Maar nomaden trekken verder. Vandaag bezochten we Collioure en
nu slapen we ‘wild’ bij de haven van Argelès-Sur-Mer. Vanuit
onze Mus zien we het groene en rode licht van de haveningang
pinken.
Leucate
10 november 2012
Onze herfstvakantie is dit jaar vooral relaxen in het zachte
zuiden, niet te ver van België. We slenteren in de Languedoc van
de ene plaats naar de andere. Waar we ons goed voelen blijven we
nachtje langer, zeker als er wat te wandelen valt. Gruissan
kreeg van ons een paar sterren: bootjes kijken, klimmen naar de
kasteelruïne boven het oude stadje, wandelen naar het
schiereiland van de cabanes (paalwoningen) en… een mooi gelegen
camperplaats met warme douches.
Nu staan we in Leucate, ook niet mis. Overdag kan de deur open
zodat we de musjes tot vlak voor onze Mus kunnen lokken met
broodkruimels. We amuseren ons daar geweldig mee. Een halve
baguette hebben ze al weggepikt. En Leo ontdekte dat ze geplette
kattenbrokjes ook een lekkernij vinden. Voor de rest kijken we
naar de golven, drinken een glaasje wijn, lezen wat en we
klommen ook tot op de kaap. Als ’s avonds de surfers weg zijn
hebben we het strand voor ons alleen. Geen geluiden, alleen de
branding.
Gruissan
7 november 2012
Dinsdag deden we een trektocht door de Camargue, maar niet op
eigen benen. Leo had me zover gekregen een ‘Promenade a cheval’
te doen. Bij de inschrijving vroeg men naar onze ervaring. Geen!
Pas de problème. Voor de tocht van 1 uur waren we wel te laat en
dus werd het eentje van 2 uur.
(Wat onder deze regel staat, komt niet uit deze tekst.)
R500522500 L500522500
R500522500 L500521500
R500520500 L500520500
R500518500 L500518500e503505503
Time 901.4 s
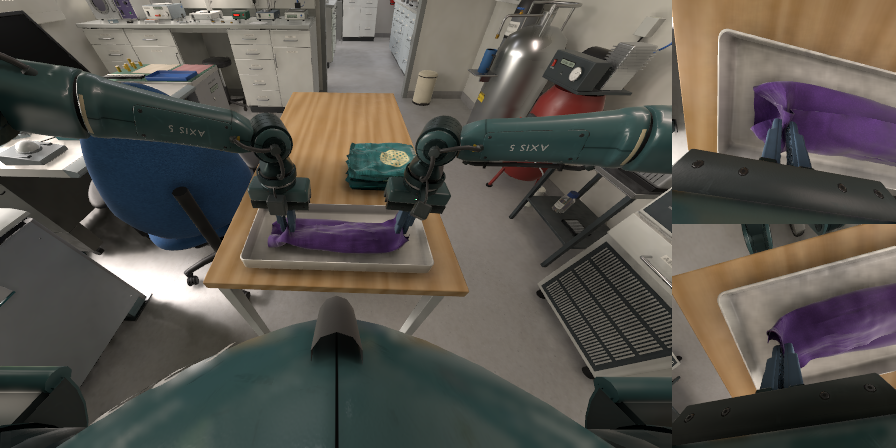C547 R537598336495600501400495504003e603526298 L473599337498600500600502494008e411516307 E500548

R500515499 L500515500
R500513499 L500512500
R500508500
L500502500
Eén begeleidster voorop,
daarachter Leo op Gauloise, dan ik op Napoleon en na mij nog
drie onervaren ruiters. Toen de paarden zich in beweging zetten
vroeg Leo nog waar de ‘start’ en ‘stop’ knop zaten. Maar we
moesten helemaal niets doen, de paarden zouden braafjes op
een rij de gids volgen. Tot we bij het eerste struikgewas
kwamen, de gids stapte verder maar onze paarden gingen eigenwijs
de struiken in en begonnen te eten. “Laat ze niet eten, kom in
een rij!” Net alsof wij wisten hoe we dat moesten doen.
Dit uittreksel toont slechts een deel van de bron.